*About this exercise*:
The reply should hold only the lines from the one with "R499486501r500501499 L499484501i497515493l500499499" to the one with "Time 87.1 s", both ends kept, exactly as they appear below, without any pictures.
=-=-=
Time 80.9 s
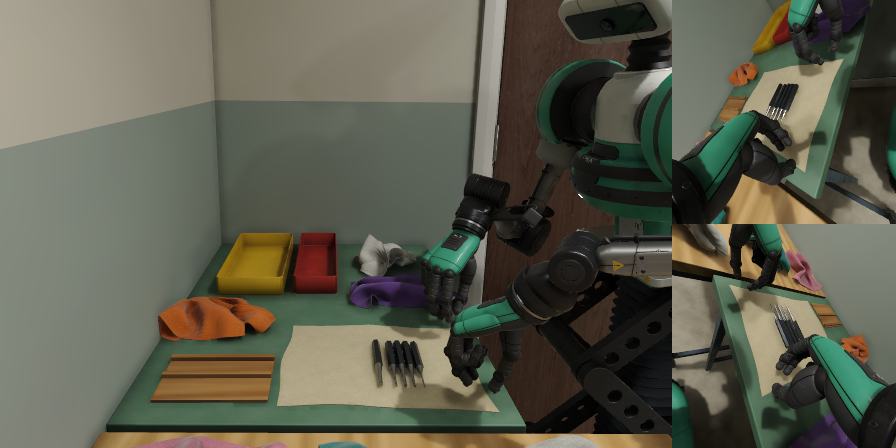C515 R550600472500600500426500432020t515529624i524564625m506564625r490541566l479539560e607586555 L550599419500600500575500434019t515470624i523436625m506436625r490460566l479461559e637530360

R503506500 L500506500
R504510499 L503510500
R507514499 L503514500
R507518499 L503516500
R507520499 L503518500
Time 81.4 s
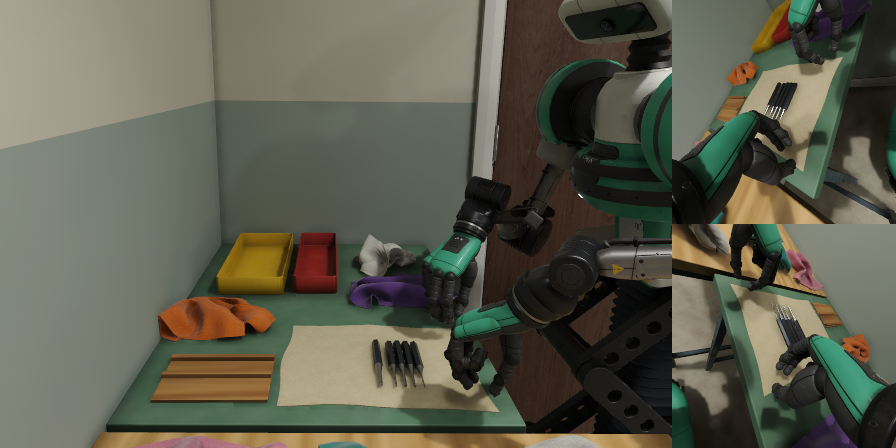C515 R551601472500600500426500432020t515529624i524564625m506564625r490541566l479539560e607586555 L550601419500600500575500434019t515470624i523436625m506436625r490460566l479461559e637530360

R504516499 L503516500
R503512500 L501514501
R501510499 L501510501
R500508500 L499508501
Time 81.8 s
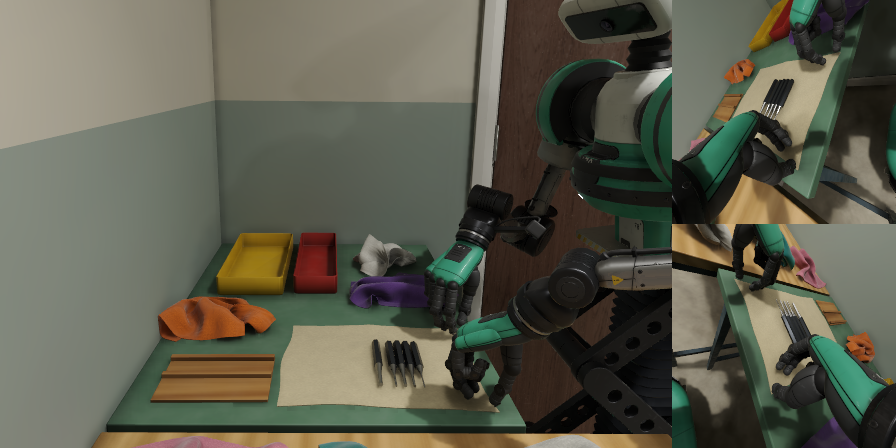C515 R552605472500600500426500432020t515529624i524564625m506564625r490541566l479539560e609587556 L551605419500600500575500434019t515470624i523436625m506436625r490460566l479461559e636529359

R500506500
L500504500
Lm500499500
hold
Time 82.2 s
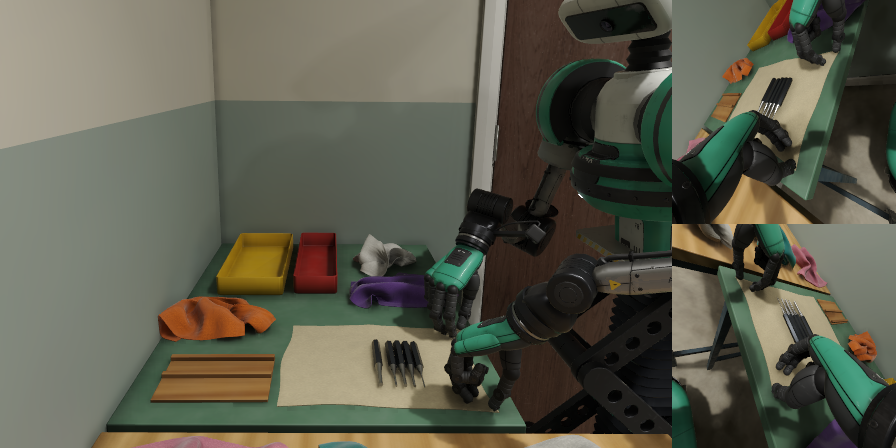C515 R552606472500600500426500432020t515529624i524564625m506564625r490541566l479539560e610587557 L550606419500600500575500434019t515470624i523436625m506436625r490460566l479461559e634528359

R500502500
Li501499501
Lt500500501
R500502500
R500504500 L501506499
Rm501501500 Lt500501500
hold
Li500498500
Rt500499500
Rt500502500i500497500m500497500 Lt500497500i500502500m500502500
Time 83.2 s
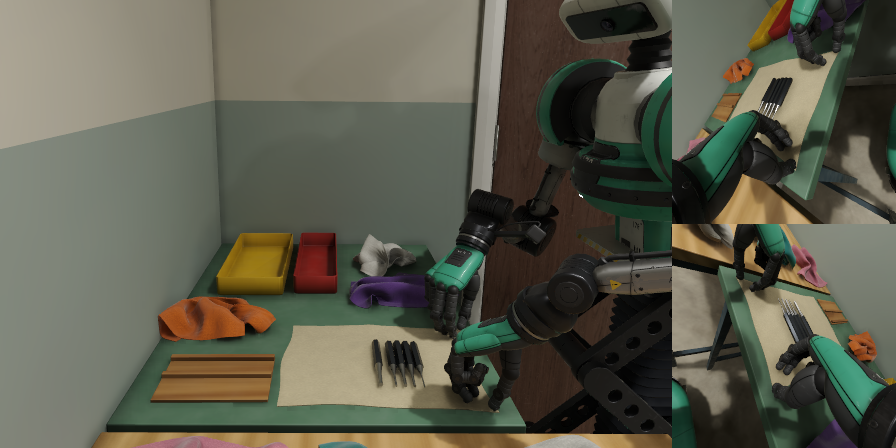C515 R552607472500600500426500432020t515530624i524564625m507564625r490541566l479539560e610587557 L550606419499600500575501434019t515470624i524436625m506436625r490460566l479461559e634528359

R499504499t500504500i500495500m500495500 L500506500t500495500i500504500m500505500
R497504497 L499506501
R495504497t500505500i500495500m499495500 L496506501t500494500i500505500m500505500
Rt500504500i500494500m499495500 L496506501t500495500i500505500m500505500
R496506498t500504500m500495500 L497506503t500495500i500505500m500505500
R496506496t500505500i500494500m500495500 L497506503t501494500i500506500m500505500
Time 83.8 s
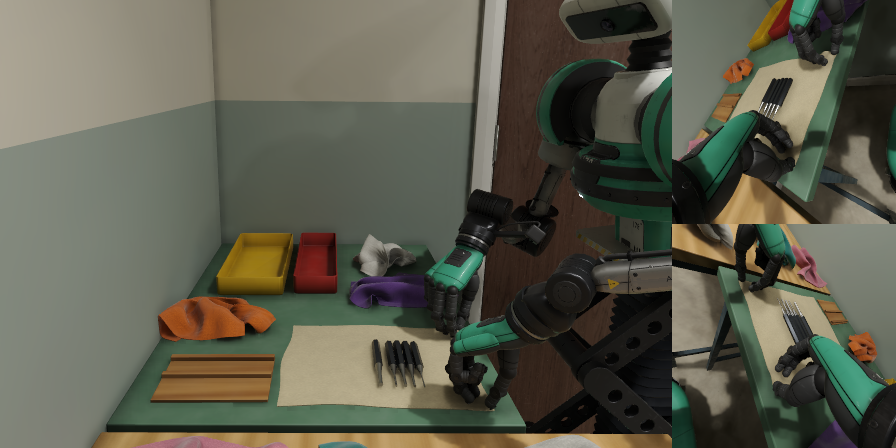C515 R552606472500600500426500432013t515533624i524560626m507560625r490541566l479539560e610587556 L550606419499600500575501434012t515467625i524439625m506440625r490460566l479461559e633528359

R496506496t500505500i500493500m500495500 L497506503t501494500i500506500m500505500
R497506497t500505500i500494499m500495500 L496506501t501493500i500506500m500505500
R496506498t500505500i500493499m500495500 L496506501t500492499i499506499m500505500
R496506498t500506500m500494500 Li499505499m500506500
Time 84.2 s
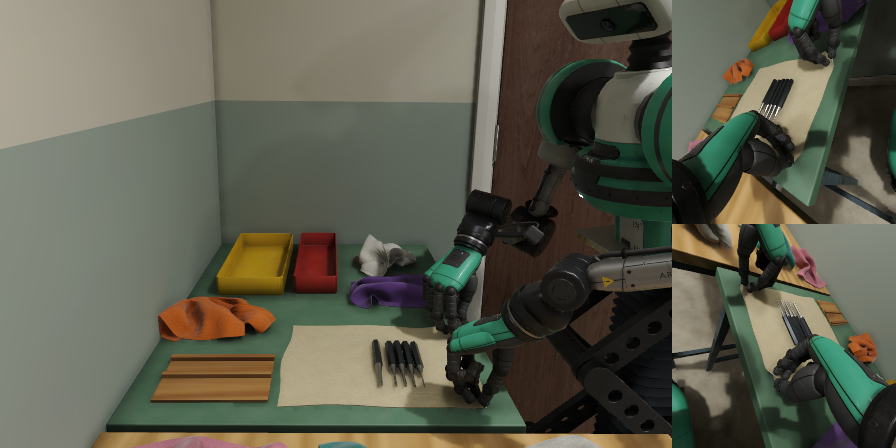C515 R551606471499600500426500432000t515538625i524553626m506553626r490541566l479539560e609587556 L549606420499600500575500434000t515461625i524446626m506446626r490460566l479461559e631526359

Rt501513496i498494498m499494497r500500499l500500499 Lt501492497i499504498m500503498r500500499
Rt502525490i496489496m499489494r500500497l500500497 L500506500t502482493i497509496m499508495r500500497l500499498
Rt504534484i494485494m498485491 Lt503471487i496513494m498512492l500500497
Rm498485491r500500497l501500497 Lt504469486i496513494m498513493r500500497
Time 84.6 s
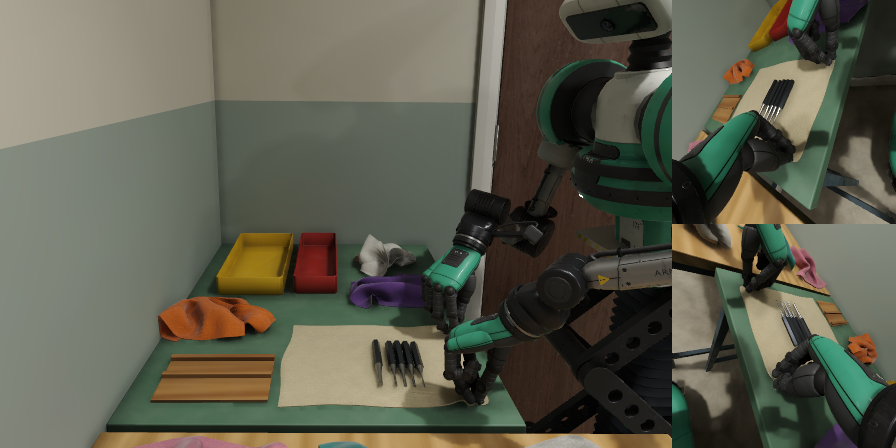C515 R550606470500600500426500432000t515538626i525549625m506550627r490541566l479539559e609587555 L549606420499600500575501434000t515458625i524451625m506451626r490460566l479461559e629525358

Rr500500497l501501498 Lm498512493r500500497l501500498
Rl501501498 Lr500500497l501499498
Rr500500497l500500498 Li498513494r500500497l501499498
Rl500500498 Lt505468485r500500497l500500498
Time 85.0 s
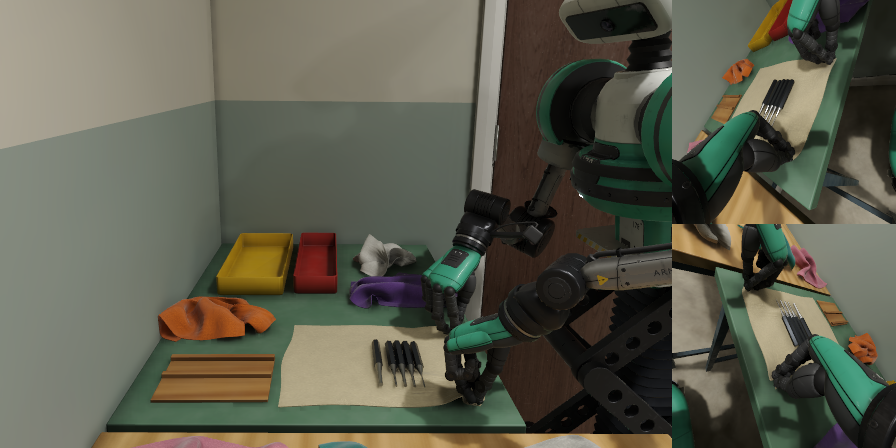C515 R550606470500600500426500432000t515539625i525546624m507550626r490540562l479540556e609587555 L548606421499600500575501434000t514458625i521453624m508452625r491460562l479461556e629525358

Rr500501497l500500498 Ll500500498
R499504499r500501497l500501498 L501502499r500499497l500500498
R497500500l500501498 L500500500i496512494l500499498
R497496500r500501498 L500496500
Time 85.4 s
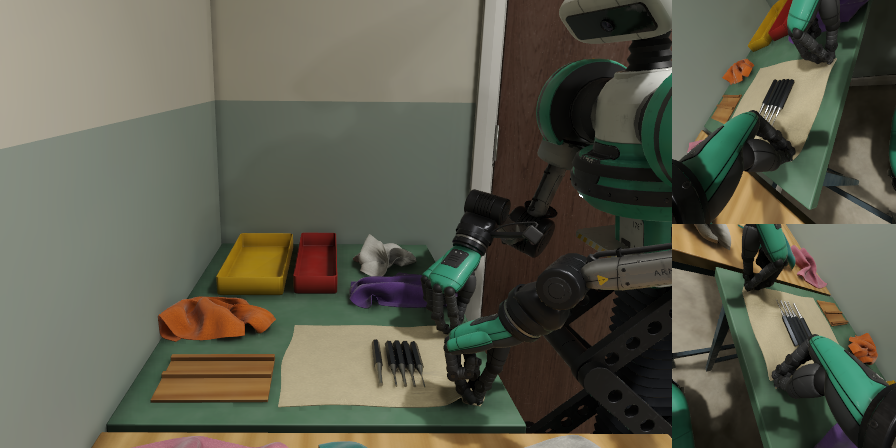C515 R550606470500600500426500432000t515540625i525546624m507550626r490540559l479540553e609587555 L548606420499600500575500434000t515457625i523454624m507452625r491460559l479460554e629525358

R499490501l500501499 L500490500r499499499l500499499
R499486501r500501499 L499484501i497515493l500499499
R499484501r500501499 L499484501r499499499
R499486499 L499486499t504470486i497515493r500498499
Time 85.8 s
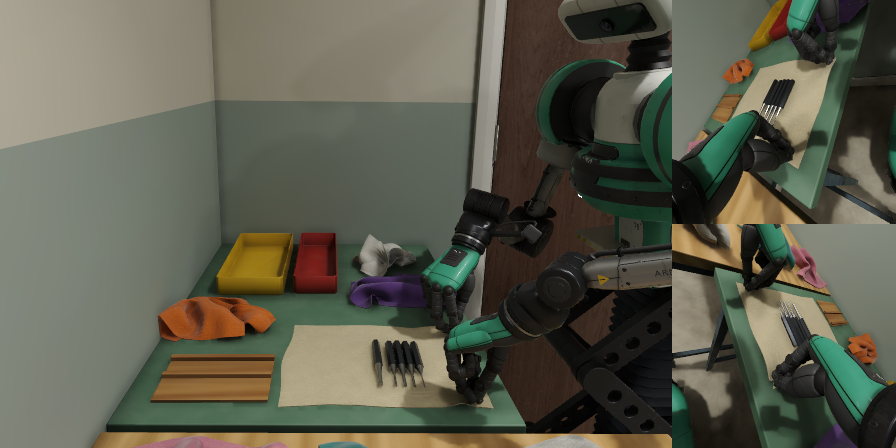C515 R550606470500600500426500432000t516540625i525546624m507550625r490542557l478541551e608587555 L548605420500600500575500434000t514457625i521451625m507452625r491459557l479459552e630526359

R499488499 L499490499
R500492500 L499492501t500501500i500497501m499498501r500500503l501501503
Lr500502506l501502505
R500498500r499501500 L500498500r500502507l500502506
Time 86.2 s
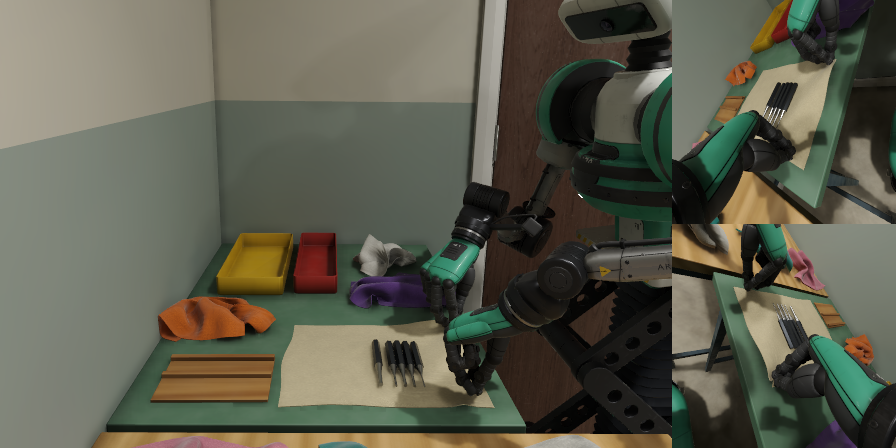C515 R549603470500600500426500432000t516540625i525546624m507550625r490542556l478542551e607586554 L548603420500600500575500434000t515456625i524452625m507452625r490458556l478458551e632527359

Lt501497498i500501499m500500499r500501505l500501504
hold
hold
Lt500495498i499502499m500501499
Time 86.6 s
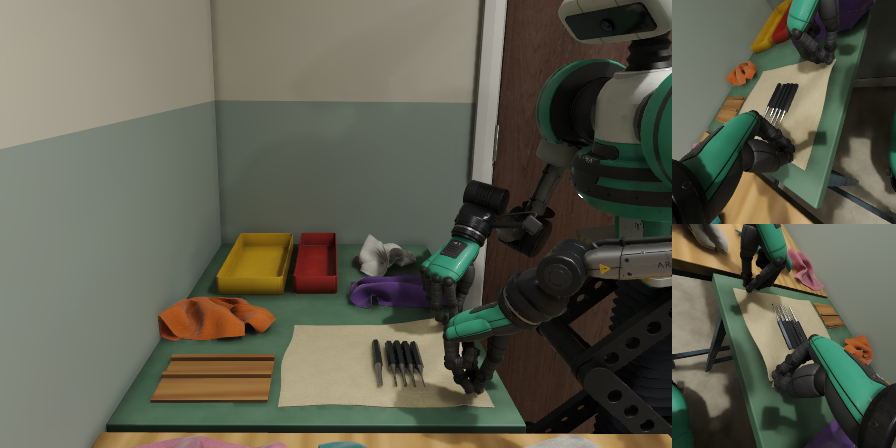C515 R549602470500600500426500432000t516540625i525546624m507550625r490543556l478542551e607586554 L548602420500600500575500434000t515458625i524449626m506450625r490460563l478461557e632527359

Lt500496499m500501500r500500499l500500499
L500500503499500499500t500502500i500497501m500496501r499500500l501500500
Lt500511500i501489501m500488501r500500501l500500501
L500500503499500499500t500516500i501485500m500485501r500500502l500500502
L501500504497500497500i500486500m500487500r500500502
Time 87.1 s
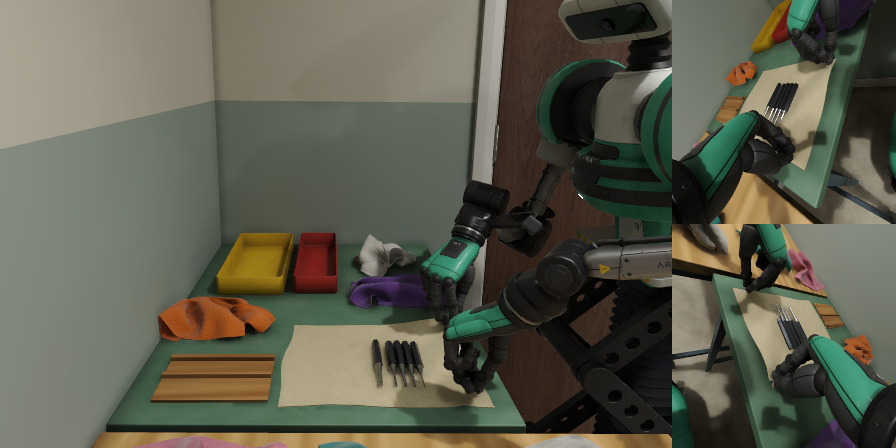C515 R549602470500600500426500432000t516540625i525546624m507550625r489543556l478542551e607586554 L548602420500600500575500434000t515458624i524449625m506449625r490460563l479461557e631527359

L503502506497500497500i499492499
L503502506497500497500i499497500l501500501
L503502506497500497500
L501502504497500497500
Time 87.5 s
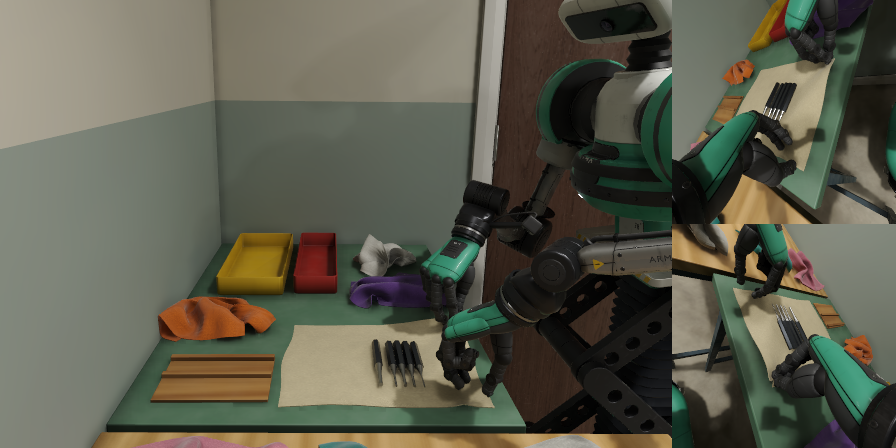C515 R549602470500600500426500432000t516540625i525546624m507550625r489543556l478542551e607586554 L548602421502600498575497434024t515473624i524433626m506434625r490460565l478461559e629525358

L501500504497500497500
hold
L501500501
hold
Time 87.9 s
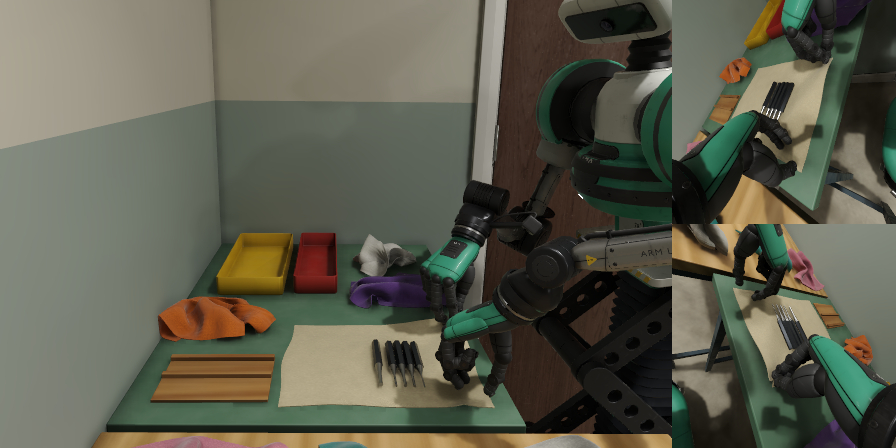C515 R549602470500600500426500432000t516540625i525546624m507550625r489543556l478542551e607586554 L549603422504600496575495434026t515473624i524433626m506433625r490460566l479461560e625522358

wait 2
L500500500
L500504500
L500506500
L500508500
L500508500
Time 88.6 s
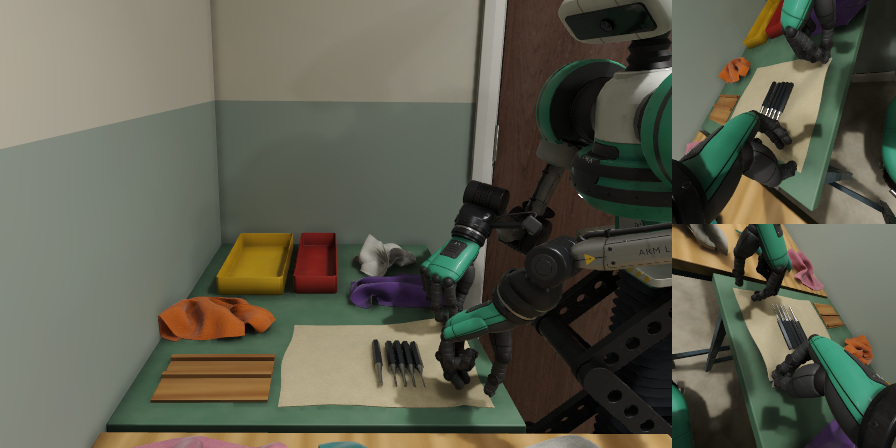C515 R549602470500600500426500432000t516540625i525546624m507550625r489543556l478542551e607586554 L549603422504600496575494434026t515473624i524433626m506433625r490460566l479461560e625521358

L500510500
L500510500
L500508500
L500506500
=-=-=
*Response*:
R499486501r500501499 L499484501i497515493l500499499
R499484501r500501499 L499484501r499499499
R499486499 L499486499t504470486i497515493r500498499
Time 85.8 s
C515 R550606470500600500426500432000t516540625i525546624m507550625r490542557l478541551e608587555 L548605420500600500575500434000t514457625i521451625m507452625r491459557l479459552e630526359

R499488499 L499490499
R500492500 L499492501t500501500i500497501m499498501r500500503l501501503
Lr500502506l501502505
R500498500r499501500 L500498500r500502507l500502506
Time 86.2 s
C515 R549603470500600500426500432000t516540625i525546624m507550625r490542556l478542551e607586554 L548603420500600500575500434000t515456625i524452625m507452625r490458556l478458551e632527359

Lt501497498i500501499m500500499r500501505l500501504
hold
hold
Lt500495498i499502499m500501499
Time 86.6 s
C515 R549602470500600500426500432000t516540625i525546624m507550625r490543556l478542551e607586554 L548602420500600500575500434000t515458625i524449626m506450625r490460563l478461557e632527359

Lt500496499m500501500r500500499l500500499
L500500503499500499500t500502500i500497501m500496501r499500500l501500500
Lt500511500i501489501m500488501r500500501l500500501
L500500503499500499500t500516500i501485500m500485501r500500502l500500502
L501500504497500497500i500486500m500487500r500500502
Time 87.1 s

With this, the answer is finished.